THE OPENING OF THE SKULL

Two methods are adopted in the exposure of meninges and brain—craniectomy and craniotomy.

Craniectomy implies the formation of a scalp-flap, exposure of the bone, trephining of the skull, and enlargement of the gap to the required size and shape.

Craniotomy implies the formation of a flap of scalp and bone in one, and the exposure of an area of dura and brain directly proportionate to the size of the bone-flap.

Craniectomy.

After the application of protective gauze and tourniquet, the scalp-flap is framed according to the requirements of the case. If the tourniquet is used, the knife is entered at one extremity of the proposed flap, carried down to the bone—through gauze and scalp in one—and the incision completed in a single sweep.
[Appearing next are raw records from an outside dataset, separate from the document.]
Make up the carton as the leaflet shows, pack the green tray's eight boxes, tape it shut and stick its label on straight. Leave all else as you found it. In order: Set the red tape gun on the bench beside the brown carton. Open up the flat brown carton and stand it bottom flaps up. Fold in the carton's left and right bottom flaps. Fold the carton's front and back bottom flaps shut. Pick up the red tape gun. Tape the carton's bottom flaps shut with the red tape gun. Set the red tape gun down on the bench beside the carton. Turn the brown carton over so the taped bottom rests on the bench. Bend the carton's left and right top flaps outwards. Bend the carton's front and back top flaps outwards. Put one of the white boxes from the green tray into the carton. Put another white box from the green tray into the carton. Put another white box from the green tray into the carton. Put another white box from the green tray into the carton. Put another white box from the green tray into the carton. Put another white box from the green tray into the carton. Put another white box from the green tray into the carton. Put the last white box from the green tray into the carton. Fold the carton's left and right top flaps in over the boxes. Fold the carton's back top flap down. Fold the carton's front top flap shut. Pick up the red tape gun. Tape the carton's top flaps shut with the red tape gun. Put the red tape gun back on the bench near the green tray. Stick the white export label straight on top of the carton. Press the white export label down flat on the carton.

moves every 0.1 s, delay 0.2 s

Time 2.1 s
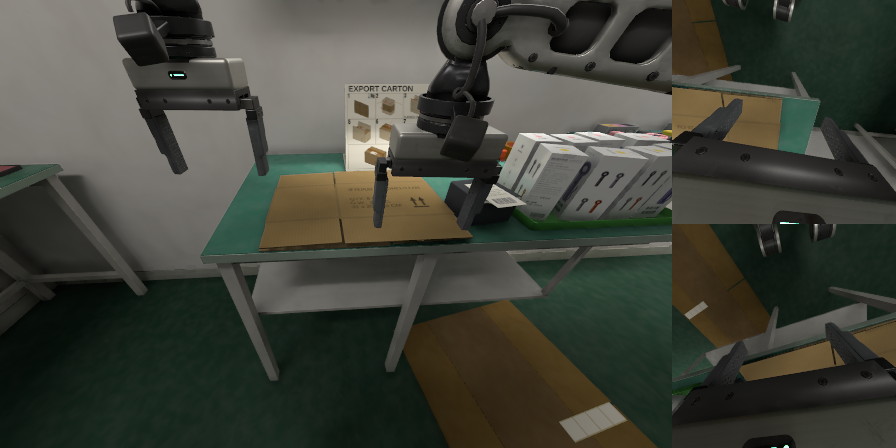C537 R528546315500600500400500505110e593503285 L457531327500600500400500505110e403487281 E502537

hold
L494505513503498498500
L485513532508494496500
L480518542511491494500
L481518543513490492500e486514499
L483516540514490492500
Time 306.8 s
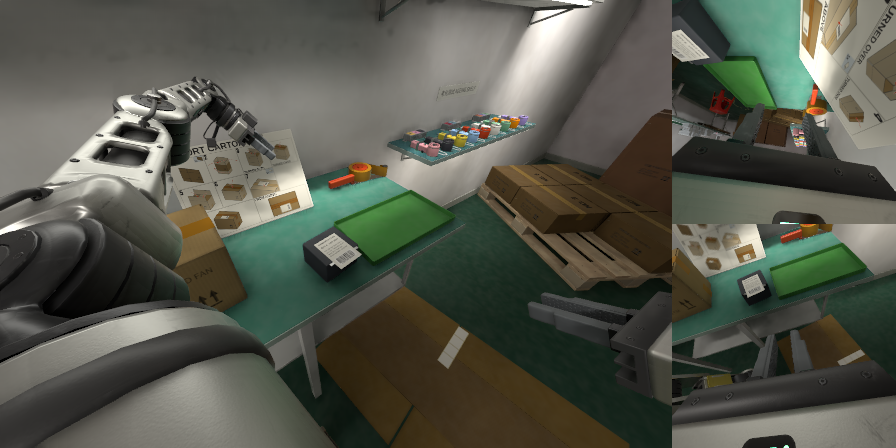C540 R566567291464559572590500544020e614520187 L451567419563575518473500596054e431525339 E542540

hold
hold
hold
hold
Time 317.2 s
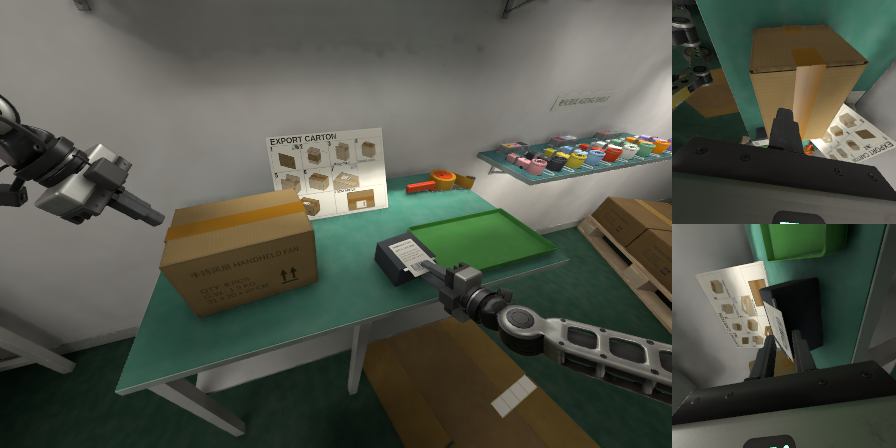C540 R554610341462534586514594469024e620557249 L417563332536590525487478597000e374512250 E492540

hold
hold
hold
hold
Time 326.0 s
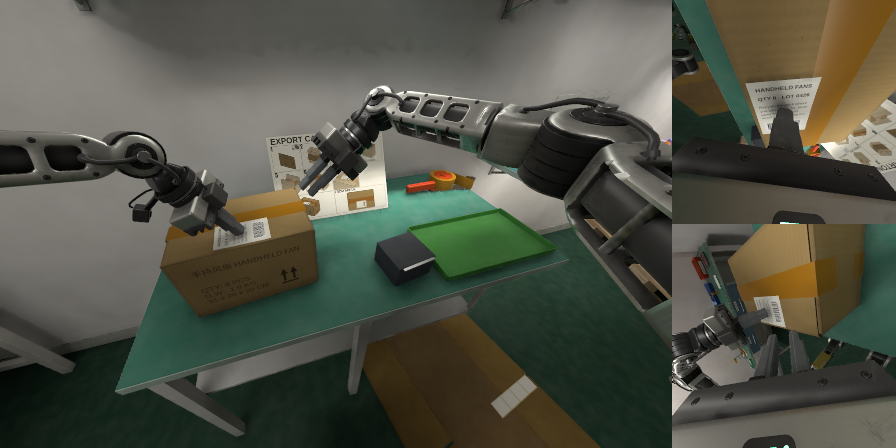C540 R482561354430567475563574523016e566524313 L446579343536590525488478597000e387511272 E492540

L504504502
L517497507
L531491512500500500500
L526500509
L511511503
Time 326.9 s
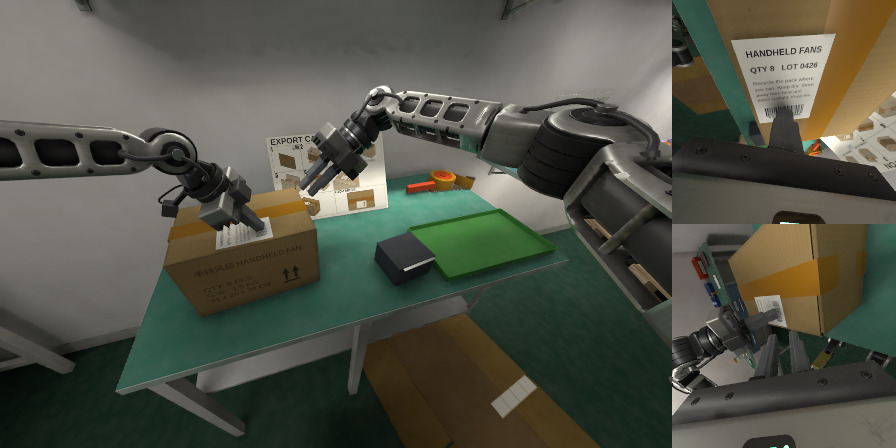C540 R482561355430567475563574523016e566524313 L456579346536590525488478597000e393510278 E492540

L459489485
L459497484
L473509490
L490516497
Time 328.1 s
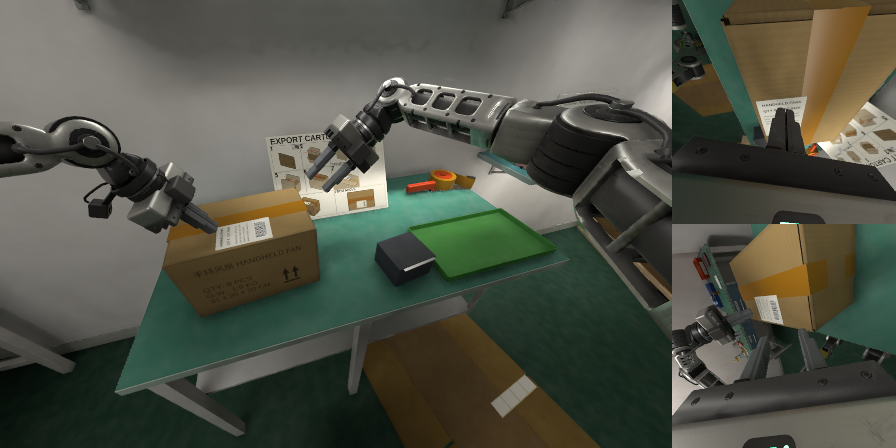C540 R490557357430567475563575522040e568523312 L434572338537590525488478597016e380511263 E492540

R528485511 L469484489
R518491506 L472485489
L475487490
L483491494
Under other circumstances, digital pressure is applied to the main flap-supplying vessel, e.g. the temporal artery over the base of the zygoma, or else Kredel’s clamps or Vorschütz’s hæmostatic safety-pins are passed in such a manner as to control bleeding from the main supplying vessel. In the event of bleeding, the surgeon goes along quietly, deepening his incision and seizing each vessel as exposed.
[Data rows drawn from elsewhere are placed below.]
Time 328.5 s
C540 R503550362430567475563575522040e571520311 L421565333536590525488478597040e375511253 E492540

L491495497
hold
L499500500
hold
In turning down the scalp-flap it is usually recommended that the pericranium should be included. This is quite unnecessary, and, under certain circumstances, should certainly be omitted (see [p. 129]). It should be stripped away from the underlying bone as required.

Fig. 7. Hudson’s Trephine. Showing the usual method of using the spiral perforator, spiral follower, and enlarging burr.

The trephining may be carried out with the hand-trephine, or by means of saws, burrs, and trephines driven by electricity. With the exception of a few words on Hudson’s trephine, I do not propose to discuss the relative advantages and disadvantages of these mechanically-driven instruments. I hold the opinion that the hand-driven instrument is sufficiently rapid in its work, that it is infinitely safer, and that the surgeon should accustom and perfect himself with those instruments which are to him most convenient and most portable. He will not always be conducting his operations in a perfectly equipped hospital, much of his work will be carried out in the nursing home or in the country. Whatever method be adopted, the operator should use those instruments to which he is most accustomed.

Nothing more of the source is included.